Solía sentirme tan aislada de ese mundo de la muerte; nunca pensé que podría sucederme a mi, hasta que un día llego a mi puerta la venadita. Era tan solo una niña cuando tocó el timbre por primera vez y hoy es toda una mujer adulta, está a punto de graduarse, a punto de dar a luz, a punto de casarse, a punto de lograr todo lo que siempre quiso, a punto…

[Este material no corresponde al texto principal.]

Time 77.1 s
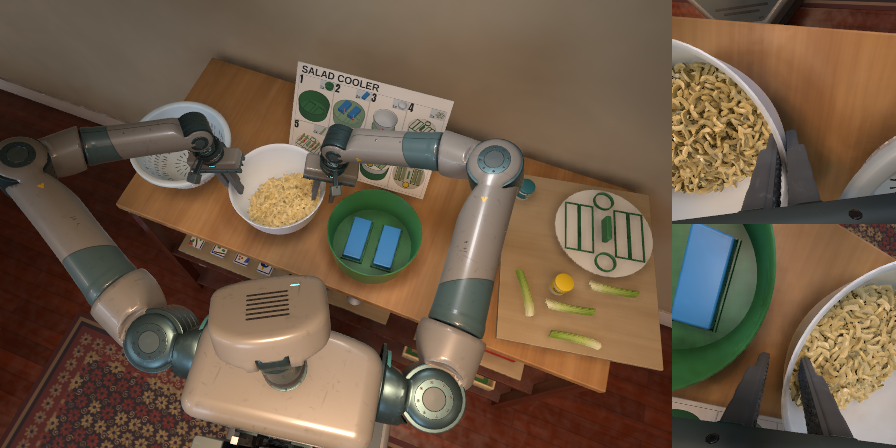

Se ve tan feliz y tan triste a la vez, no puedo evitar sentir lástima por ella cuando la miro. Tiene toda la vida por delante y no lo puede ver, no lo quiere ver.
El sol no me deja ver con claridad, pero siento que estamos llegando al final del camino; espero que con esto lo logremos, espero que ésta sea la forma de llegar a lo que buscamos, porque de otro modo estamos perdidos.
-“Me calaste hondo
y ahora me dueles
si todo lo que nace
perece del mismo modo
un momento se va
y no vuelve a pasar”
Canta Bunbury en la radio, mientras tarareo la canción, ella se baja del auto y camina entre el pato admirando la vista.
Por unos segundos la brisa se detiene y no podemos avanzar más; era aquí, estoy segura de que era aquí, tiene que estar por aquí en alguna parte así que nos disponemos a buscar…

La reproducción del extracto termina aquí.